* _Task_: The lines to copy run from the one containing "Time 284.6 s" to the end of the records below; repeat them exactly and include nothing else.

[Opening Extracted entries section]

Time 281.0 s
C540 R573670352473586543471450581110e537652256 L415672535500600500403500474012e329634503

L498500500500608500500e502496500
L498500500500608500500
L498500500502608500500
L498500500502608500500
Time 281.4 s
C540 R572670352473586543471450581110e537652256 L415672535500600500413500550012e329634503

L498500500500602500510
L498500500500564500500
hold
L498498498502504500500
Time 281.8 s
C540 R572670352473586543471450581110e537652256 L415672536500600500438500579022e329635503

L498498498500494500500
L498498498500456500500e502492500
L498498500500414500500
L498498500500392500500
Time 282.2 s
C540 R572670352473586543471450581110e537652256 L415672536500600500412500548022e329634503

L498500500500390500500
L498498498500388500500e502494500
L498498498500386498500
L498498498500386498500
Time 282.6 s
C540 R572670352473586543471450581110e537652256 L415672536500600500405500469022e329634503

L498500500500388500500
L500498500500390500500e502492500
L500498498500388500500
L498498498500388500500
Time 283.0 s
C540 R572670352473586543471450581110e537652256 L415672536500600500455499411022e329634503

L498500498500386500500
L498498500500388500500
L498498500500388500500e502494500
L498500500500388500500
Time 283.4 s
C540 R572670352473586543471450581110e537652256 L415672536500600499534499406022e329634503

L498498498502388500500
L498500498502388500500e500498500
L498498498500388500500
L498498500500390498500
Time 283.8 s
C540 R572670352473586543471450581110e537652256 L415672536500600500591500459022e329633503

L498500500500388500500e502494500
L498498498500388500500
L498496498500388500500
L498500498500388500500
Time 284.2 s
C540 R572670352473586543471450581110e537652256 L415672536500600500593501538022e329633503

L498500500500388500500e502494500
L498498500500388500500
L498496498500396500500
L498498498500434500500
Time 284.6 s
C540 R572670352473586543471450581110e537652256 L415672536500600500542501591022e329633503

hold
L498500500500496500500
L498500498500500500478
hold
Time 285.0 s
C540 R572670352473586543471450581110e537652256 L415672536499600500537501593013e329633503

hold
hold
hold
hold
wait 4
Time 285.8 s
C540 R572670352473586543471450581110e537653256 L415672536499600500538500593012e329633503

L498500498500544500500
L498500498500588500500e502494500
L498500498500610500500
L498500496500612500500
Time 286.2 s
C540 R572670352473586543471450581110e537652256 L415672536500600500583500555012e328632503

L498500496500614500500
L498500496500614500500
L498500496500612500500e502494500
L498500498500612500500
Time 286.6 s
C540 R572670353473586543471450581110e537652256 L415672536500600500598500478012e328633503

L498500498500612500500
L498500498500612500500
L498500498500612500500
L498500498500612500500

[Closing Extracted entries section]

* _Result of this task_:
Time 284.6 s
C540 R572670352473586543471450581110e537652256 L415672536500600500542501591022e329633503

hold
L498500500500496500500
L498500498500500500478
hold
Time 285.0 s
C540 R572670352473586543471450581110e537652256 L415672536499600500537501593013e329633503

hold
hold
hold
hold
wait 4
Time 285.8 s
C540 R572670352473586543471450581110e537653256 L415672536499600500538500593012e329633503

L498500498500544500500
L498500498500588500500e502494500
L498500498500610500500
L498500496500612500500
Time 286.2 s
C540 R572670352473586543471450581110e537652256 L415672536500600500583500555012e328632503

L498500496500614500500
L498500496500614500500
L498500496500612500500e502494500
L498500498500612500500
Time 286.6 s
C540 R572670353473586543471450581110e537652256 L415672536500600500598500478012e328633503

L498500498500612500500
L498500498500612500500
L498500498500612500500
L498500498500612500500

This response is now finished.